Very interesting work, Stanislas! Great to see the cooperation between 
classical AI (in the form of theorem provers) and modern machine learning.

I have several questions which I hope you could comment on.

1. Is your algorithm able to eventually prove any provable result given 
enough time? In other words, is the proof search exhaustive?

2. Does it work for any metamath database or only for set.mm?

3. Does your prover use facts it learned from the training set or it uses 
theorems from the database? I.e. if you were to change all theorem names in 
the database so they are different from ones used in the training set, 
would the model still work well? What if you "jumble" theorems (say, change 
order in conjunctions of clauses), will the model work better than a usual 
search or it will be ineffective?

4. Related to previous questions, can you transfer skills the model learned 
from one database to another?
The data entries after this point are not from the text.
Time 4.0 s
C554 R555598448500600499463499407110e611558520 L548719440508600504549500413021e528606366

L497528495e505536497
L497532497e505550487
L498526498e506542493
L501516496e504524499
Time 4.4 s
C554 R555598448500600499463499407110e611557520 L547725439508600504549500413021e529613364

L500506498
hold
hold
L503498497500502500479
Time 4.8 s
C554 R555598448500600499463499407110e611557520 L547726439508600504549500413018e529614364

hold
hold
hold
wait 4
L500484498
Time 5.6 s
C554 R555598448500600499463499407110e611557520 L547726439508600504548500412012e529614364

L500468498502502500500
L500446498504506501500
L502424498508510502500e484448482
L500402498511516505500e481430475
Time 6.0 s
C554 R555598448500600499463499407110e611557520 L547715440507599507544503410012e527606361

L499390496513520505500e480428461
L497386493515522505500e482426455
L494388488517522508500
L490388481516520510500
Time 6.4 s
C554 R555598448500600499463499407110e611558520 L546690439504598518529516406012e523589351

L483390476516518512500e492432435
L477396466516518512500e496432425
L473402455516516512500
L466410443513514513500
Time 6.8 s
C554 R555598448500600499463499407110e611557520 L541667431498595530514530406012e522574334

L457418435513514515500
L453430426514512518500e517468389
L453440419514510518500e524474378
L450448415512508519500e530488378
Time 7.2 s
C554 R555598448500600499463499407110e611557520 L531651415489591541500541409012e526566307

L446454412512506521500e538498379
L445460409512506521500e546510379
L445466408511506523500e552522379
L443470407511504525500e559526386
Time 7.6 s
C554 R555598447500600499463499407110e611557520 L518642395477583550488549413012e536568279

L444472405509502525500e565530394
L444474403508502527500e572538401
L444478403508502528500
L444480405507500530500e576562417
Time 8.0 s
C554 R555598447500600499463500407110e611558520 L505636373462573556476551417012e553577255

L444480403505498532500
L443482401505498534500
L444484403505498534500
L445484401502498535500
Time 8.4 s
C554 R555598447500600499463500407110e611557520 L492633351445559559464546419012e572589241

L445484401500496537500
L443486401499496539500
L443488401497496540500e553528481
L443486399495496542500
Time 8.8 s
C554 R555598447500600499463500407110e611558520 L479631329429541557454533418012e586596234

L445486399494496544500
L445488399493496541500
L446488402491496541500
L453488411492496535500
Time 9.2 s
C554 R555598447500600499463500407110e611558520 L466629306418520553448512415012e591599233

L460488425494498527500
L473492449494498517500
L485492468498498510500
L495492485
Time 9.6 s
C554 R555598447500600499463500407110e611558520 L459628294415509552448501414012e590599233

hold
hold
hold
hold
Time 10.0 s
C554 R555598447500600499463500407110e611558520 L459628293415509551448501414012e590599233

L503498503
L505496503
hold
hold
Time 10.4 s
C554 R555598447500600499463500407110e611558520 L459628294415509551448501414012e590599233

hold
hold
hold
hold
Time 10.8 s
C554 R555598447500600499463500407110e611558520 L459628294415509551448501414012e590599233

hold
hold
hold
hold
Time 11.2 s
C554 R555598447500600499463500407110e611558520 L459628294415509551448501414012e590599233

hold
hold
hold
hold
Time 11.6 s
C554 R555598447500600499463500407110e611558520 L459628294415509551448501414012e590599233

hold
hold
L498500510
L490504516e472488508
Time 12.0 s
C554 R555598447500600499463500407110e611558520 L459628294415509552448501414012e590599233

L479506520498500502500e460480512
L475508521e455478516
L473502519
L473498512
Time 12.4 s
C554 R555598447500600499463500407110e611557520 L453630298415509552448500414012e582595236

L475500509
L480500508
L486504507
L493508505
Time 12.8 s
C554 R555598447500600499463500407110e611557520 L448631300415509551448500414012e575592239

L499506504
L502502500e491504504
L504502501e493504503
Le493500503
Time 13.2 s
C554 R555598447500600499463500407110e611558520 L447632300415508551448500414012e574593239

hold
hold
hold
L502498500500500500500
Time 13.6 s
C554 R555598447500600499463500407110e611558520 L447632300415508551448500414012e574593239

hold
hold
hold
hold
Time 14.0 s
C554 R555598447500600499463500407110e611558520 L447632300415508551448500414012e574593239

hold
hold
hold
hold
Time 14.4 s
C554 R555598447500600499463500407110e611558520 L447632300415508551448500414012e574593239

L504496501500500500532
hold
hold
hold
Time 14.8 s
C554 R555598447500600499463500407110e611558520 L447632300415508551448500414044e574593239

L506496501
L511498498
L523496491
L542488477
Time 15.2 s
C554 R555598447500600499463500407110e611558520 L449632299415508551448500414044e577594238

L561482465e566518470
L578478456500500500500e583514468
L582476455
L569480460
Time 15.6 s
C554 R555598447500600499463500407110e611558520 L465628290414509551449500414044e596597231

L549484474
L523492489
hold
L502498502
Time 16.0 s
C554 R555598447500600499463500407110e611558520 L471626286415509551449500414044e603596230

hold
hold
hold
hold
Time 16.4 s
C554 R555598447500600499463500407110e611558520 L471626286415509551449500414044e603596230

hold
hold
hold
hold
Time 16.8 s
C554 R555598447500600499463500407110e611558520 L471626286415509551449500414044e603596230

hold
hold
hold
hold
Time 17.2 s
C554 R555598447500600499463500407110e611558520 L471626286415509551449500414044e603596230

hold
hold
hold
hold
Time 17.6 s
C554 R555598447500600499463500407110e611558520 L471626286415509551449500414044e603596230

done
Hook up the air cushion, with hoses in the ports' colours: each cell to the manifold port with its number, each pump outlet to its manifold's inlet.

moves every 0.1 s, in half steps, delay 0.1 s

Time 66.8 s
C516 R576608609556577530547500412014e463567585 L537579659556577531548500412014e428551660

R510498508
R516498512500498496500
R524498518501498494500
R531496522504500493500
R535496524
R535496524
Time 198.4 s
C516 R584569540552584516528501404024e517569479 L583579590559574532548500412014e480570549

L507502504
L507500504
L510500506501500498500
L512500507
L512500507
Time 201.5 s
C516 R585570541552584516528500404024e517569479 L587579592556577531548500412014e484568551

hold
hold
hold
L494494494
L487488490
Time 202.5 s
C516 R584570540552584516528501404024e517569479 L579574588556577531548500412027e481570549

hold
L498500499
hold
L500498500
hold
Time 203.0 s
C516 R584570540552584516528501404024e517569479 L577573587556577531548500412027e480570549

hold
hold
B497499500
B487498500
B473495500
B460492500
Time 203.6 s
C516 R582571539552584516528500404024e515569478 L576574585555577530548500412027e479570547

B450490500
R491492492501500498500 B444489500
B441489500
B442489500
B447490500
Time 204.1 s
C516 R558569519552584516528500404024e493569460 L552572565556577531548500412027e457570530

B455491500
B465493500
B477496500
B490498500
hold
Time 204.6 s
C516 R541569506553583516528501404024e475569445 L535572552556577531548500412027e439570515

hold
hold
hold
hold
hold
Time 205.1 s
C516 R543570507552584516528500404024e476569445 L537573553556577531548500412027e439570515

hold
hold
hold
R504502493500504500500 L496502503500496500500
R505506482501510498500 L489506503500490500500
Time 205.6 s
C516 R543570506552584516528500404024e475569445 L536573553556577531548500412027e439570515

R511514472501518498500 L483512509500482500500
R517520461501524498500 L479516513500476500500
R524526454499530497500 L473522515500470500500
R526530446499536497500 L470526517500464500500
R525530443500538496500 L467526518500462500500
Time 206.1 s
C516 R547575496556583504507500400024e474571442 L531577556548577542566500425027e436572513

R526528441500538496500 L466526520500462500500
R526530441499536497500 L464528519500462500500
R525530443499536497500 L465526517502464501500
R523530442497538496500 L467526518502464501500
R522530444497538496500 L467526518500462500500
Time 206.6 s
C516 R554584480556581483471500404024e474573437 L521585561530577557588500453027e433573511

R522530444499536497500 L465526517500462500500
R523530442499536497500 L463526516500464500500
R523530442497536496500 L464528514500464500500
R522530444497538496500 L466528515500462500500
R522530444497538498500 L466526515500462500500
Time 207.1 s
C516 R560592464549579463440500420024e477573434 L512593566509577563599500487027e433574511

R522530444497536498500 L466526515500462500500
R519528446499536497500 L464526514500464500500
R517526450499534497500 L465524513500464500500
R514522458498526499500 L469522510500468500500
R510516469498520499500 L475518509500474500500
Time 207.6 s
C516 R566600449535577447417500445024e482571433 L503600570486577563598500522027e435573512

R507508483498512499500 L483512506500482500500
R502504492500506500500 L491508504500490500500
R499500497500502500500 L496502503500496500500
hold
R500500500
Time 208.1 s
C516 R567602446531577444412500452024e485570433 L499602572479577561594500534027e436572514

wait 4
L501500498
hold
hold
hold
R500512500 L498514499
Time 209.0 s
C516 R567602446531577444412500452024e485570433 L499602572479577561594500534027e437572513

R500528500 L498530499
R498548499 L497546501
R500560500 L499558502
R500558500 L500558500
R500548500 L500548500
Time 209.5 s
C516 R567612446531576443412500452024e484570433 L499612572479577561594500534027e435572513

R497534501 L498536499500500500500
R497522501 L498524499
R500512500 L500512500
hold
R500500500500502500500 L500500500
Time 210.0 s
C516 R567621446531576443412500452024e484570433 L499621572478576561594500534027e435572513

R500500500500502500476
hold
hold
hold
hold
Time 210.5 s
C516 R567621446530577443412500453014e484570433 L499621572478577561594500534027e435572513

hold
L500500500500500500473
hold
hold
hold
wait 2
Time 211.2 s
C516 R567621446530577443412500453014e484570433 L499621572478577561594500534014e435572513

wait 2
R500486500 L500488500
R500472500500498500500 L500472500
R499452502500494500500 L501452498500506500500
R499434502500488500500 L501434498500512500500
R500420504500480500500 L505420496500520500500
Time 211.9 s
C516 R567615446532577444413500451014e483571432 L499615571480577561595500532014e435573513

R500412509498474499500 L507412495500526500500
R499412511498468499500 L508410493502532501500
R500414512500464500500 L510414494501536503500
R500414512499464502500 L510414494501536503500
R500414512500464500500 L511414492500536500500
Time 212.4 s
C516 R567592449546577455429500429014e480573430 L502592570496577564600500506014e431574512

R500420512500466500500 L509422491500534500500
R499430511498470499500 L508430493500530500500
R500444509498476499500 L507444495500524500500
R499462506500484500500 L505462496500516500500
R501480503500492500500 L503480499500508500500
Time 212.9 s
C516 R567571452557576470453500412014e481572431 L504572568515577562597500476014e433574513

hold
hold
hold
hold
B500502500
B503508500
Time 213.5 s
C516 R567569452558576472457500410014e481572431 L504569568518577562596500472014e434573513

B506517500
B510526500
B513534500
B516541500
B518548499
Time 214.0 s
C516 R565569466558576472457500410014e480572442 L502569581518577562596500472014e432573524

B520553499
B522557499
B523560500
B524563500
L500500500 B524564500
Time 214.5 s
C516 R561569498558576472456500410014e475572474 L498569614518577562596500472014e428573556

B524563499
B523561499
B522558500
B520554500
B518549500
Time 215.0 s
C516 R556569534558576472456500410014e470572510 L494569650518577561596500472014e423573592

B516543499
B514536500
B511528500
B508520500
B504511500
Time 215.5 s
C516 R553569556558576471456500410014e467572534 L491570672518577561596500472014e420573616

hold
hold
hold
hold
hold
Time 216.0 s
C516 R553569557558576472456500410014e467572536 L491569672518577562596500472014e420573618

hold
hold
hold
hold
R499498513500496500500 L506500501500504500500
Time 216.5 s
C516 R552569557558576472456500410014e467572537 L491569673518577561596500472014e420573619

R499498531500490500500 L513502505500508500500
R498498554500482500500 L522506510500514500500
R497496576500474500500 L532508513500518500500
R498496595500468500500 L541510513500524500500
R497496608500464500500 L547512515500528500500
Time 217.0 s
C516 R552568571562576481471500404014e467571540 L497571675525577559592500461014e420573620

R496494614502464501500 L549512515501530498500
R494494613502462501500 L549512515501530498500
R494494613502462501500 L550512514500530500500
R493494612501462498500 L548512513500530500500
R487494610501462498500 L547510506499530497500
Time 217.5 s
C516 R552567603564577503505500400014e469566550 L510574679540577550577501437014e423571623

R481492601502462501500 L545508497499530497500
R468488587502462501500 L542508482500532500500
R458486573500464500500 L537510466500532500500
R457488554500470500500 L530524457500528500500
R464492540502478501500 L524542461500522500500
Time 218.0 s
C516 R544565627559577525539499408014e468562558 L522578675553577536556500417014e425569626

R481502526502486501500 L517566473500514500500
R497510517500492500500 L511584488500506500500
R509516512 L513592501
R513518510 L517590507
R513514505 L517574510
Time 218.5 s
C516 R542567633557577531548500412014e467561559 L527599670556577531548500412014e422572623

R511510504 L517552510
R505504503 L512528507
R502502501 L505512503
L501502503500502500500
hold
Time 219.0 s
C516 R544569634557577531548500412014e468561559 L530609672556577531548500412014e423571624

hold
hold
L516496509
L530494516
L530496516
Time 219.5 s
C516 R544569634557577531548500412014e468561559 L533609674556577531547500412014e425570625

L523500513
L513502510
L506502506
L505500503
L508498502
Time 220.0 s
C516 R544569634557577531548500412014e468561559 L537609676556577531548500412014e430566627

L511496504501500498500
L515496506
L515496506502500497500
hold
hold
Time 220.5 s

For instance, can it learn to prove 
intuitionistic theorems faster if it was first trained on classical logic?

5. Do you get (or hope to get) some sort of discriminative/generative model 
as a byproduct? For example, given a trained model, can you evaluate the 
probability that some proposition is true? Can you autosuggest possible 
theorems/steps to use based on your model? Clearly this question has proof 
assistants in mind :-)

I would also like to suggest some theorems for a test: if the answer to 
question 2 is positive, you could try your algorithm on quantum logic (see 
http://us2.metamath.org:88/qleuni/mmql.html) and intuitionistic logic (see 
http://us2.metamath.org:88/ileuni/mmil.html).

As for set.mm, it would be interesting to see how it behaves on 
calculational proofs like, for example, proofs that certain numbers are 
prime (see http://us2.metamath.org:88/mpeuni/mmtheorems145.html#mm14463s). 
Another interesting topic is proofs in the Tarskian geometry section (see 
http://us2.metamath.org:88/mpeuni/mmtheorems237.html#mm23691h). Those 
mostly use propositional calculus and Tarski axioms, which reduces the 
search space. Geometric proofs also have some sort of "geometric intuition" 
behind them which may (or may not) be helpful for finding proofs.